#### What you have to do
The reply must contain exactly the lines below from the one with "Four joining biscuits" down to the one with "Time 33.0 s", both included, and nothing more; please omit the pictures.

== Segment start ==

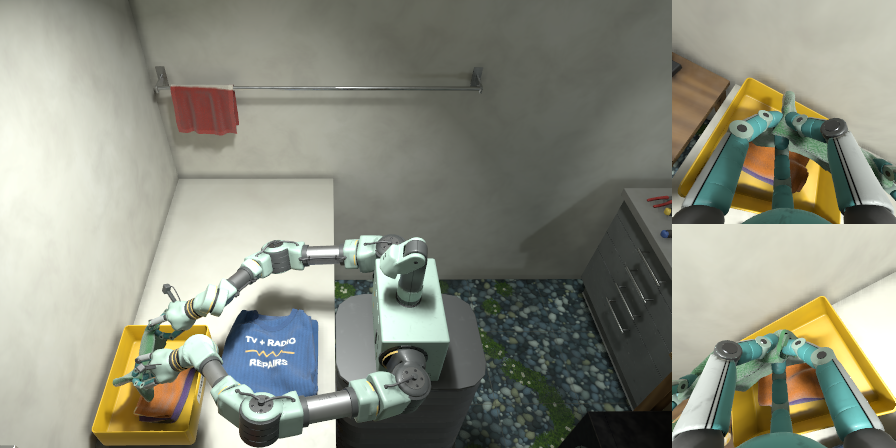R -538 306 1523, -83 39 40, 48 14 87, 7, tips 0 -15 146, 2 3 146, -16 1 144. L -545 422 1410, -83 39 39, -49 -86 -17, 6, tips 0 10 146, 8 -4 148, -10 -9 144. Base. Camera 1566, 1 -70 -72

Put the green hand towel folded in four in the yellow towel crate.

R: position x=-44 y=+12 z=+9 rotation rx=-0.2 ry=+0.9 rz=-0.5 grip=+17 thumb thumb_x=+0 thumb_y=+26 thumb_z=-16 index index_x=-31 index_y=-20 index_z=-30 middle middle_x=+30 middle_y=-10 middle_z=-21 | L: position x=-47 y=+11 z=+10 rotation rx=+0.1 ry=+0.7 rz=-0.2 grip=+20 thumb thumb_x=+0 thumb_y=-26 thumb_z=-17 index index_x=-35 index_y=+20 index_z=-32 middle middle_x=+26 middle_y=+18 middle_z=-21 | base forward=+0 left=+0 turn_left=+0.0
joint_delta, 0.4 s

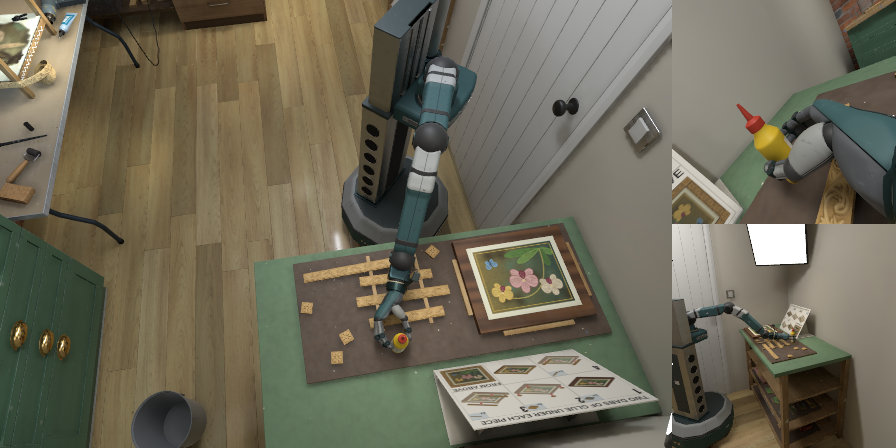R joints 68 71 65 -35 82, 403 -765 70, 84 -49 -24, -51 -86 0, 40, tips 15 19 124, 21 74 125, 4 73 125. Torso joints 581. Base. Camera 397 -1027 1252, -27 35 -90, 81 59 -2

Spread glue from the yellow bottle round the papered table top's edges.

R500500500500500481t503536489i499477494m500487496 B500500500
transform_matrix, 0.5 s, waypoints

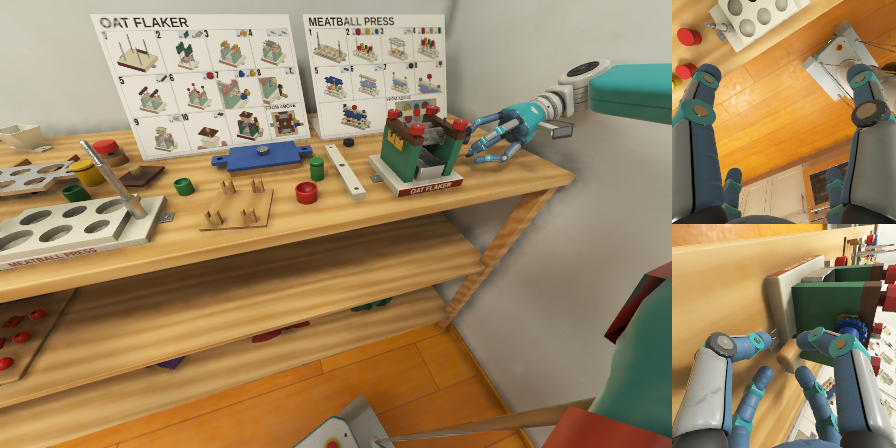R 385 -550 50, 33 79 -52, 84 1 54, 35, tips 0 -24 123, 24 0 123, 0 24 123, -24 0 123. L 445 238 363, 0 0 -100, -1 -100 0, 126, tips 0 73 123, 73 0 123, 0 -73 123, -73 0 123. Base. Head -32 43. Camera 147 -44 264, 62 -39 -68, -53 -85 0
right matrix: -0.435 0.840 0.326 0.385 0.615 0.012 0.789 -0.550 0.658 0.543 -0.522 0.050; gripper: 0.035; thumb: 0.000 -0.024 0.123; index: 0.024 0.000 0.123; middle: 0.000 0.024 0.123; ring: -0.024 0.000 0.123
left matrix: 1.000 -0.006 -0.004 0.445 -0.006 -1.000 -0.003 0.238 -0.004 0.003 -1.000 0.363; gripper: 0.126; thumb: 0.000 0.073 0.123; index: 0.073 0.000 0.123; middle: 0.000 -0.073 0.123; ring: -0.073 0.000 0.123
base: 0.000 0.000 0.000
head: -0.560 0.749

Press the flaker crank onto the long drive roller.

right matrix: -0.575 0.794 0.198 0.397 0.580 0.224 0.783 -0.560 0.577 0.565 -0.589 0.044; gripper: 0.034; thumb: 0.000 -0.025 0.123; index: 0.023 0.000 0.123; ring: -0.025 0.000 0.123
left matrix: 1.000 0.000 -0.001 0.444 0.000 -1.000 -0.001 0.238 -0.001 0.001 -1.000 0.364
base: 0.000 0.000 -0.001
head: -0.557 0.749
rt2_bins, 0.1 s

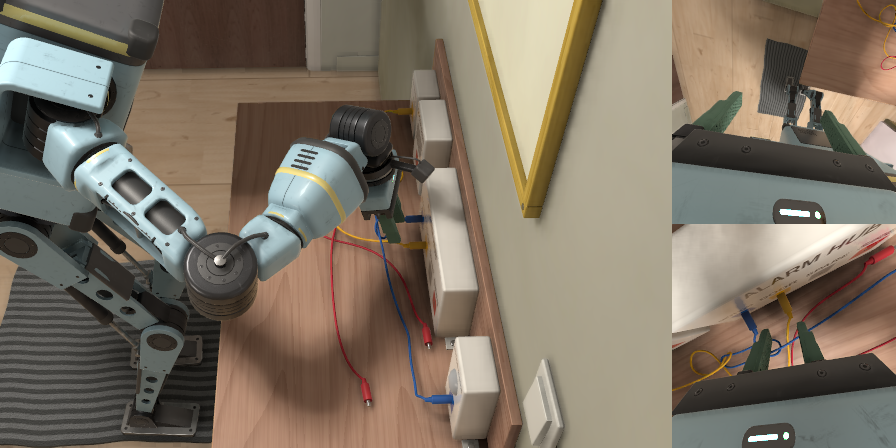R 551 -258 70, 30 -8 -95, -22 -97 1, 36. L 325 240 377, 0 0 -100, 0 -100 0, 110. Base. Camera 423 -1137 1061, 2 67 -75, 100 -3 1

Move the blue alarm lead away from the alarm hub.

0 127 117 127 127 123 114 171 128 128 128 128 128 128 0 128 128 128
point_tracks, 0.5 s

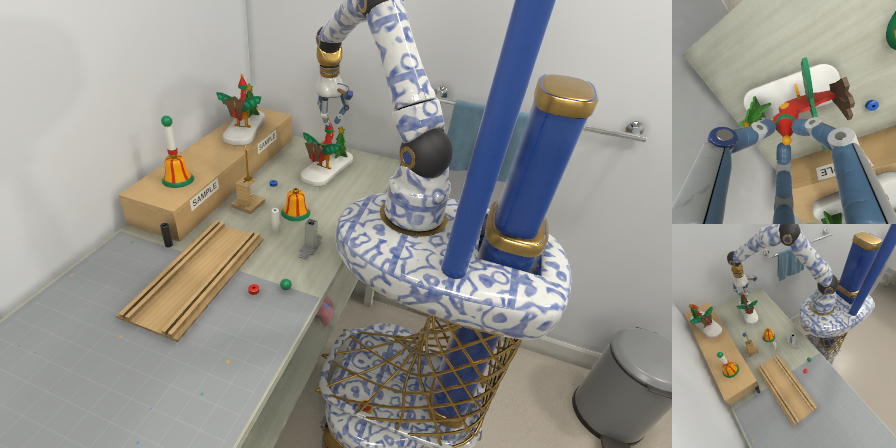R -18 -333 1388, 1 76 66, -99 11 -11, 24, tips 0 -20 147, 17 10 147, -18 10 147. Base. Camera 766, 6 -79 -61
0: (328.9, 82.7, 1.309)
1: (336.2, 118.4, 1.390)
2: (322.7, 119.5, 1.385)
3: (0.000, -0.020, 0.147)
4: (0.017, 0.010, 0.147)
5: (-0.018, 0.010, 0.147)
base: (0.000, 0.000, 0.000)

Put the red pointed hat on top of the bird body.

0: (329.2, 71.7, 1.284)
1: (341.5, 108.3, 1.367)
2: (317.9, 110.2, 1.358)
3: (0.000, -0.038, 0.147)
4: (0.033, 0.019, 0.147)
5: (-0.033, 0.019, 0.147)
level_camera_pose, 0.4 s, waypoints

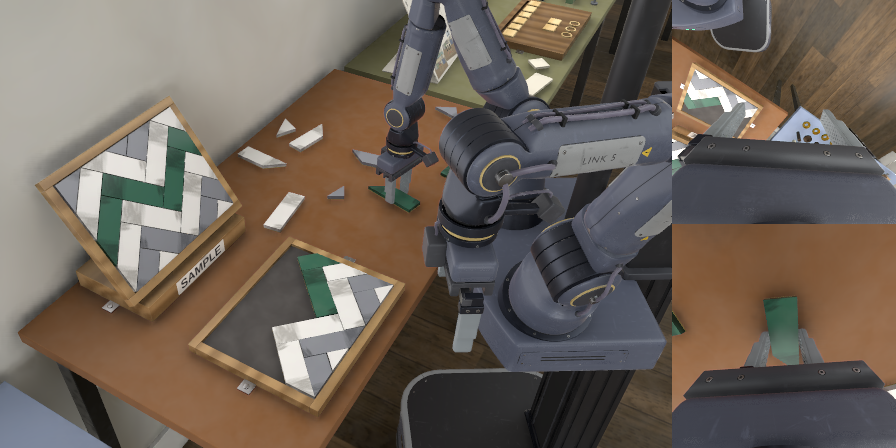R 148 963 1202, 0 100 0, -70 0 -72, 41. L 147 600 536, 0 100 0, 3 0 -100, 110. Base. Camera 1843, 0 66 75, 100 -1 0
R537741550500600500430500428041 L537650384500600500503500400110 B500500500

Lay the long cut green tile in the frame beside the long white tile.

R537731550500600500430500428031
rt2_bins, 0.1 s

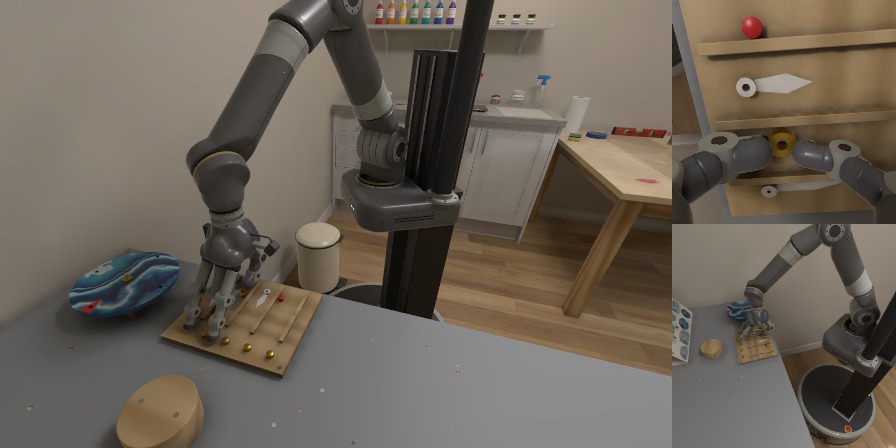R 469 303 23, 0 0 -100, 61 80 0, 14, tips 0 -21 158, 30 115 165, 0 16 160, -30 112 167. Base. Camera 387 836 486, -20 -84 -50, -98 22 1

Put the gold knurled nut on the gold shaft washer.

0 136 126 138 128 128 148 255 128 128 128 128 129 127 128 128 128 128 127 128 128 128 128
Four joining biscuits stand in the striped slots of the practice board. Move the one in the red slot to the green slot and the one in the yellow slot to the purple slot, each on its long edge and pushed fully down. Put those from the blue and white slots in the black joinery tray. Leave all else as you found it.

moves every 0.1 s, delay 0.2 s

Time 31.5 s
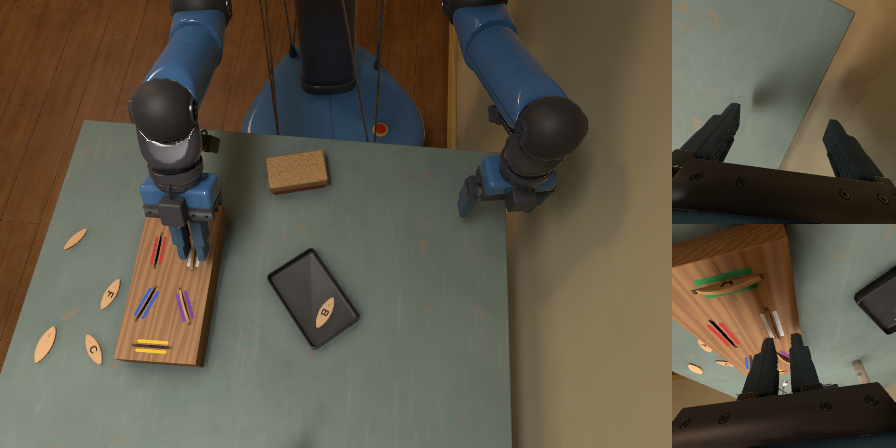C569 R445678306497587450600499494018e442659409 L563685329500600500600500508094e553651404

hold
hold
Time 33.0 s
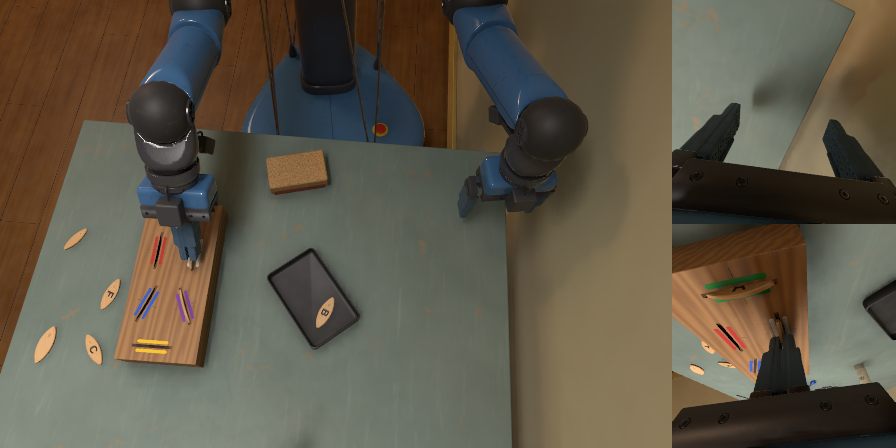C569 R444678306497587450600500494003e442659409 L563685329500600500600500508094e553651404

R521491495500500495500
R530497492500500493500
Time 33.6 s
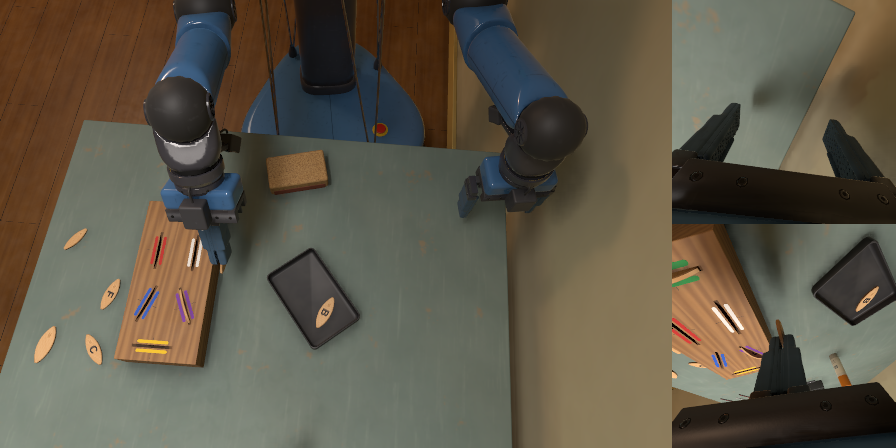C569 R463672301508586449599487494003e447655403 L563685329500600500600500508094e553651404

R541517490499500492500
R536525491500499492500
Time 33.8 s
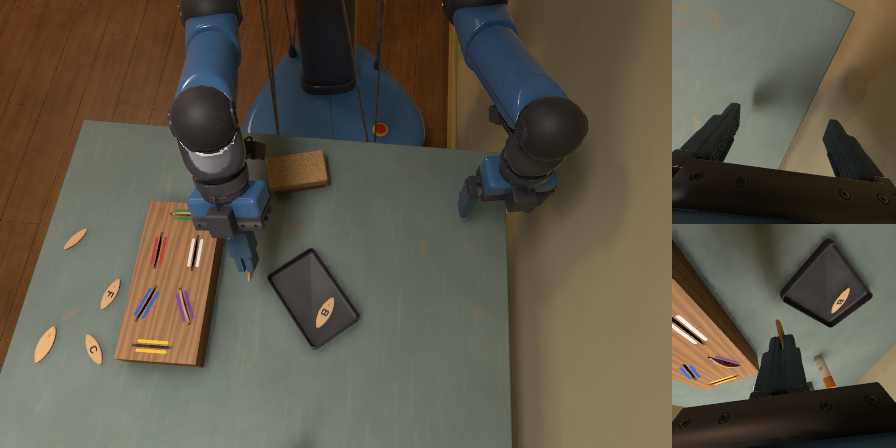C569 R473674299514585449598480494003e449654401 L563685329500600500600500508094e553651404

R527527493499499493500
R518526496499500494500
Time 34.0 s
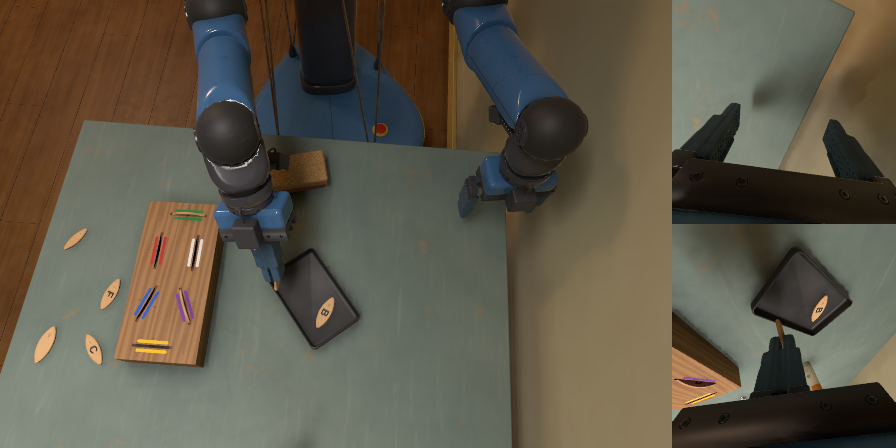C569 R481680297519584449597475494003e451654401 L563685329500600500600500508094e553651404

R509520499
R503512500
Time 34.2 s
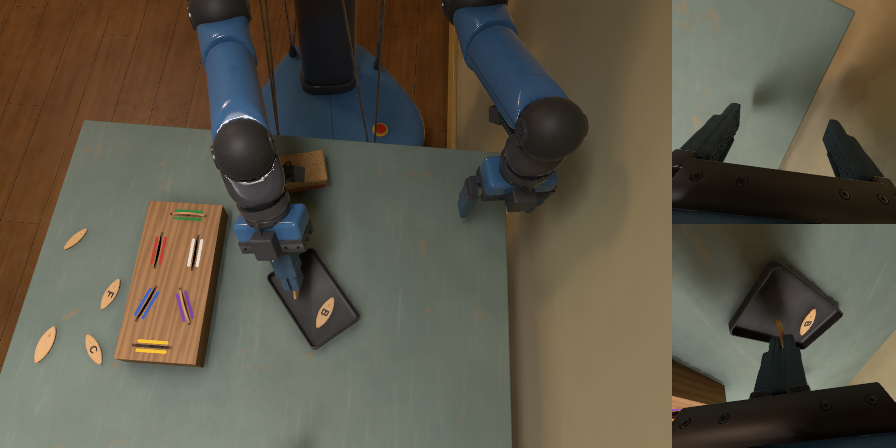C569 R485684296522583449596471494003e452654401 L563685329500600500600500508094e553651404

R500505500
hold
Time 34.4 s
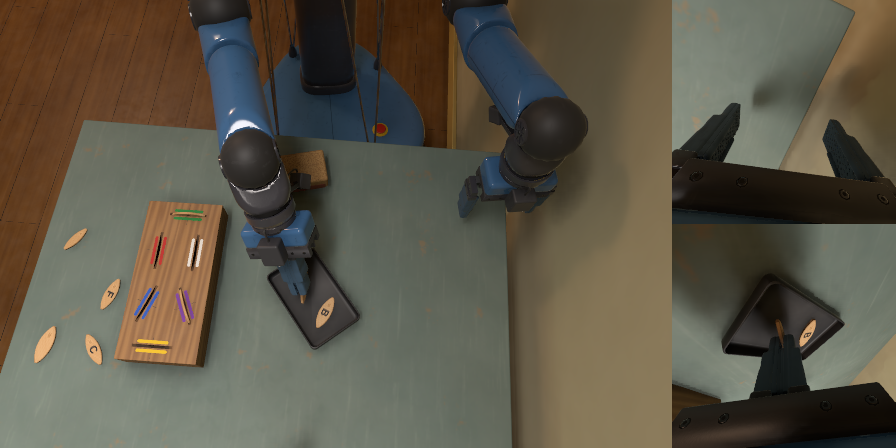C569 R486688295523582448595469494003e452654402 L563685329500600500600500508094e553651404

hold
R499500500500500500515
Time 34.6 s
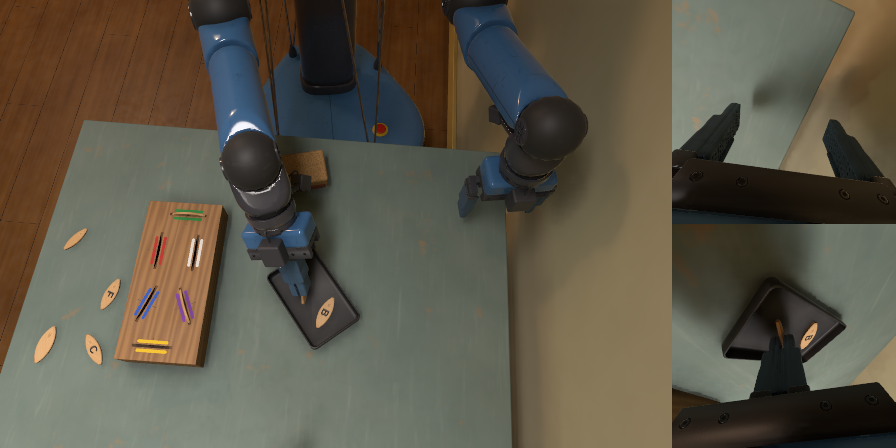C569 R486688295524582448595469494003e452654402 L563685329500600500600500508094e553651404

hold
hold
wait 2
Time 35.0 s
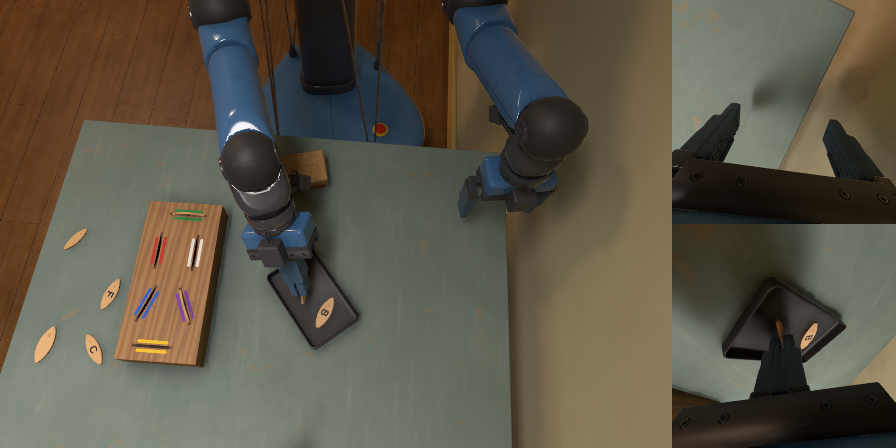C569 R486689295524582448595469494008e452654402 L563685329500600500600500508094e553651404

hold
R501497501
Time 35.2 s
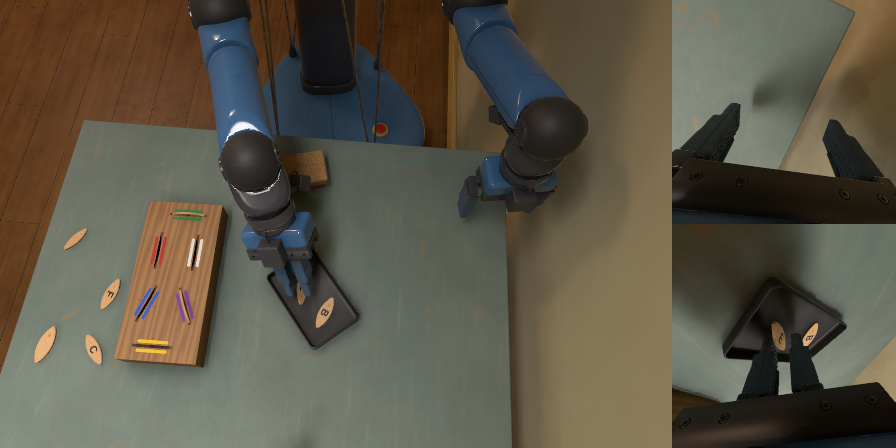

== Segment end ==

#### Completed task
Four joining biscuits stand in the striped slots of the practice board. Move the one in the red slot to the green slot and the one in the yellow slot to the purple slot, each on its long edge and pushed fully down. Put those from the blue and white slots in the black joinery tray. Leave all else as you found it.

moves every 0.1 s, delay 0.2 s

Time 31.5 s
C569 R445678306497587450600499494018e442659409 L563685329500600500600500508094e553651404

hold
hold
Time 33.0 s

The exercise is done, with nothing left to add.